Active quotas are held in system memory in a data structure known as a dquot entry; Fig. 7.11 shows two typical entries. In addition to the quota limits and usage extracted from the quota file, the dquot entry maintains information about the quota while the quota is in use. This information includes fields to allow fast access and identification. Quotas are checked by the chkdq() routine. Since quotas may have to be updated on every write to a file, chkdq() must be able to find and manipulate them quickly. Thus, the task of finding the dquot structure associated with a file is done when the file is first opened for writing. When an access check is done to check for writing, the system checks to see whether there is either a user or a group quota associated with the file. If one or more quotas exist, the inode is set up to hold a reference to the appropriate dquot structures for as long as the inode is resident. The chkdq() routine can determine that a file has a quota simply by checking whether the dquot pointer is nonnull; if it is, all the necessary information can be accessed directly. If a user or a group has multiple files open on the same filesystem, all inodes describing those files point to the same dquot entry. Thus, the number of blocks allocated to a particular user or a group can always be known easily and consistently.

Figure 7.11 Dquot entries.

Image

The number of dquot entries in the system can grow large. To avoid doing a linear scan of all the dquot entries, the system keeps a set of hash chains keyed on the filesystem and on the user or group identifier. Even with hundreds of dquot entries, the kernel needs to inspect only about five entries to determine whether a requested dquot entry is memory resident. If the dquot entry is not resident, such as the first time a file is opened for writing, the system must reallocate a dquot entry and read in the quota from disk. The dquot entry is reallocated from the least recently used dquot entry. So that it can find the oldest dquot entry quickly, the system keeps unused dquot entries linked together in an LRU chain. When the reference count on a dquot structure drops to zero, the system puts that dquot onto the end of the LRU chain. The dquot structure is not removed from its hash chain, so if the structure is needed again soon, it can still be located. Only when a dquot structure is recycled with a new quota record is it removed and relinked into the hash chain. The dquot entry on the front of the LRU chain yields the least recently used dquot entry. Frequently used dquot entries are reclaimed from the middle of the LRU chain and are relinked at the end after use.

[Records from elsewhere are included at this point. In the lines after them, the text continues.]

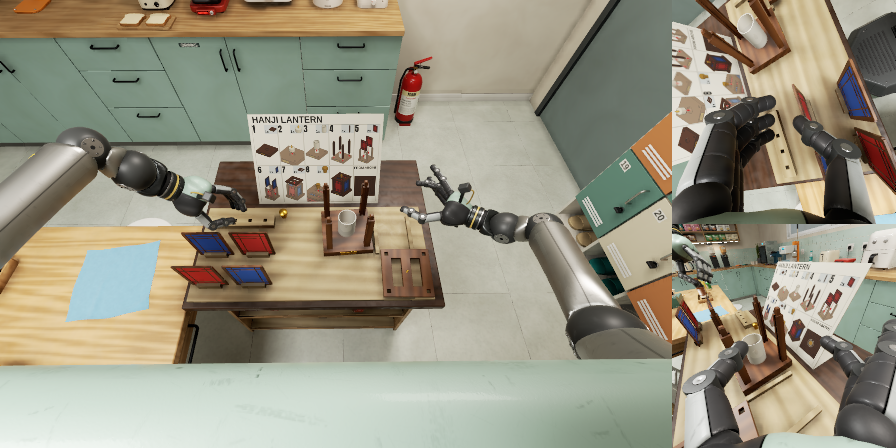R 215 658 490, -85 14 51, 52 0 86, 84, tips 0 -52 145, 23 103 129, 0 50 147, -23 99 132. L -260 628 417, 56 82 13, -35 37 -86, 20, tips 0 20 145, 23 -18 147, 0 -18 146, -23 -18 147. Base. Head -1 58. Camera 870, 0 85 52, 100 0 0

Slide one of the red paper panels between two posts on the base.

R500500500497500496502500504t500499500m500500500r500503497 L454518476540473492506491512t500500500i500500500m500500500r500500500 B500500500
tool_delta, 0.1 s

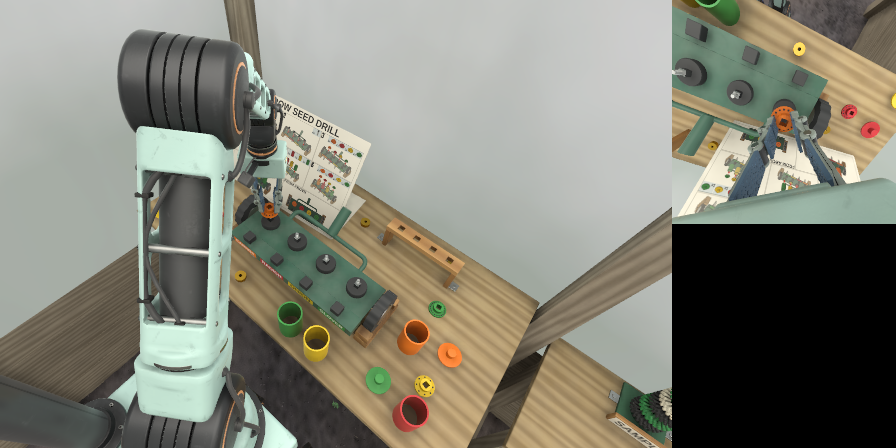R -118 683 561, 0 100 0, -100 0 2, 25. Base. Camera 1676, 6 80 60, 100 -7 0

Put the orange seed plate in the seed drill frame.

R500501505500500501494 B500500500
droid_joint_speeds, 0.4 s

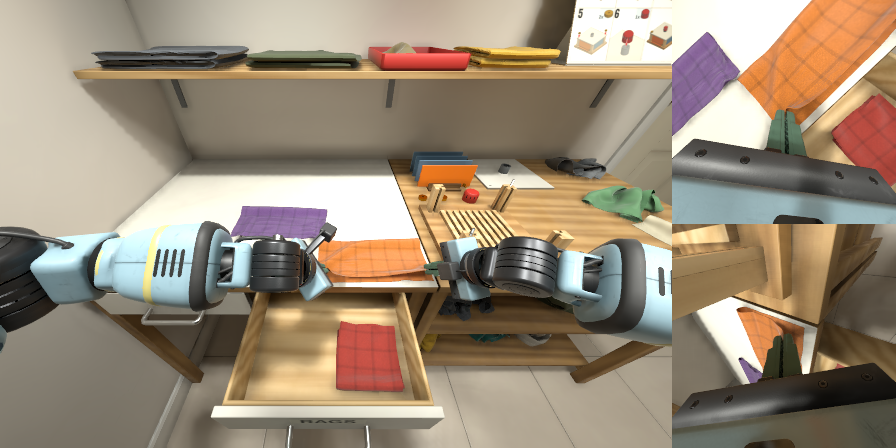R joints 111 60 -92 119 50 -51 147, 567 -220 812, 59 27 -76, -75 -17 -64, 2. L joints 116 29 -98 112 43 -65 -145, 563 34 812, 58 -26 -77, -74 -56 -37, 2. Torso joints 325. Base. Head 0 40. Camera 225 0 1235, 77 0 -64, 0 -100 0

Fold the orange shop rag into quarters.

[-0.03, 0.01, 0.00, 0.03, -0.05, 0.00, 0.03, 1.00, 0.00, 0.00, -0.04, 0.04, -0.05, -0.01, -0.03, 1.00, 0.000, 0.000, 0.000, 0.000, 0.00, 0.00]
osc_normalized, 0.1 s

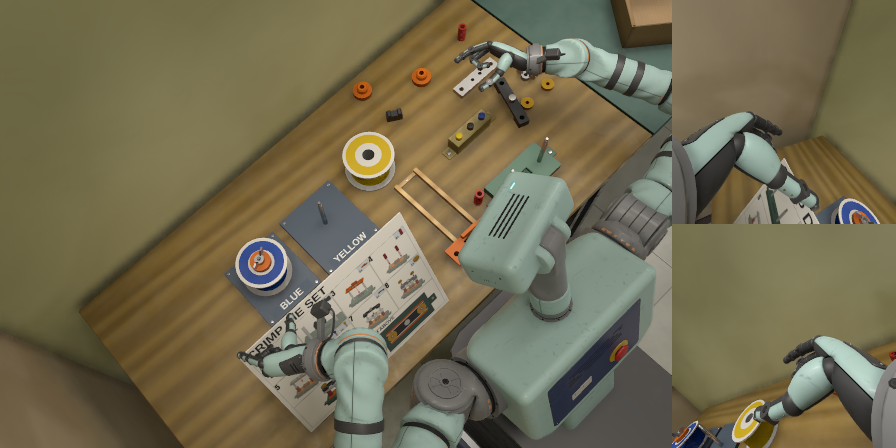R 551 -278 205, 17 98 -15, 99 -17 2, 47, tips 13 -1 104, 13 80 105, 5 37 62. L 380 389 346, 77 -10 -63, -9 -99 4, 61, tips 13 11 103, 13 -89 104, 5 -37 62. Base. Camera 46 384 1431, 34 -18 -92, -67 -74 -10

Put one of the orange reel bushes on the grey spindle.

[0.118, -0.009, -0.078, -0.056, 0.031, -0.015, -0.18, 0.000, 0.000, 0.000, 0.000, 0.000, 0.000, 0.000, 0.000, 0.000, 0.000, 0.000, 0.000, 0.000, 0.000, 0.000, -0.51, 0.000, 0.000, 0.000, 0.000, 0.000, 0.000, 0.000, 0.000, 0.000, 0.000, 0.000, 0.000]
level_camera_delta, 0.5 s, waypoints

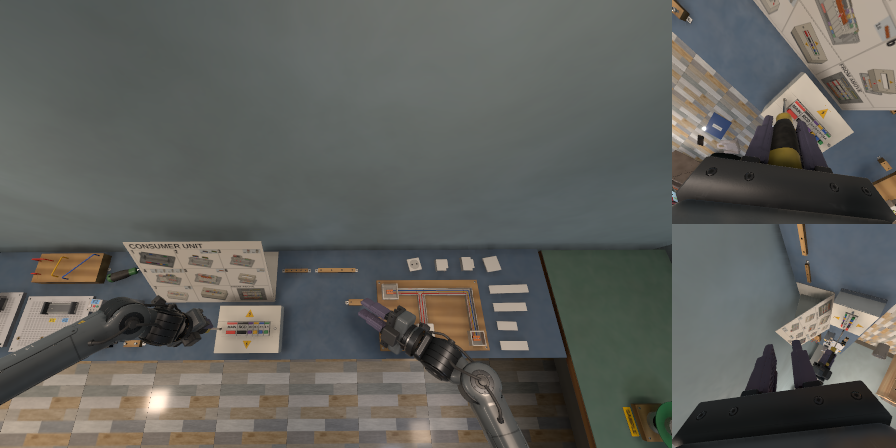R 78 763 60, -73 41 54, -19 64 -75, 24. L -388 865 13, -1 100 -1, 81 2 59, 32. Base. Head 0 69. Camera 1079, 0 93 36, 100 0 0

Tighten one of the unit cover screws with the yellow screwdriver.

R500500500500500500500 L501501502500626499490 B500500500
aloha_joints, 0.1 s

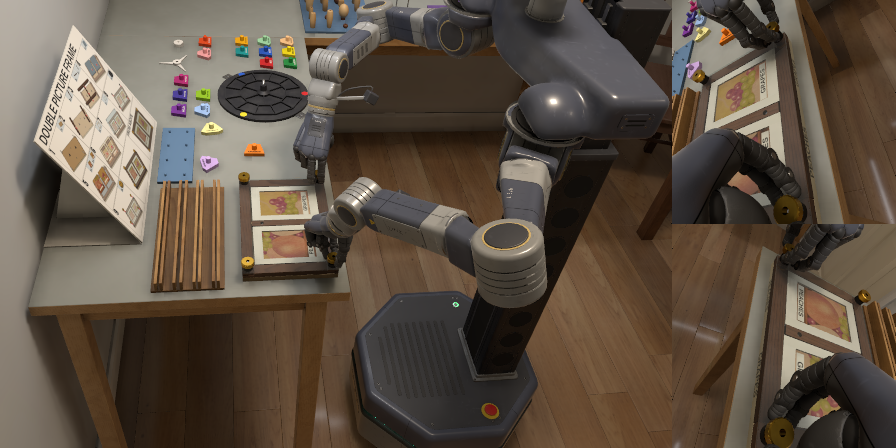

The hashing structure allows dquot structures to be found quickly. However, it does not solve the problem of how to discover that a user has no quota on a particular filesystem. If a user has no quota, a lookup for the quota will fail. The cost of going to disk and reading the quota file to discover that the user has no quota imposed would be prohibitive. To avoid doing this work each time that a new file is accessed for writing, the system maintains nonquota dquot entries. When an inode owned by a user or group that does not already have a dquot entry is first accessed, a dummy dquot entry is created that has infinite values filled in for the quota limits. When the chkdq() routine encounters such an entry, it will update the usage fields, but will not impose any limits. When the user later writes other files, the same dquot entry will be found, thus avoiding additional access to the on-disk quota file. Ensuring that a file will always have a dquot entry improves the performance of the writing data, since chkdq() can assume that the dquot pointer is always valid, rather than having to check the pointer before every use.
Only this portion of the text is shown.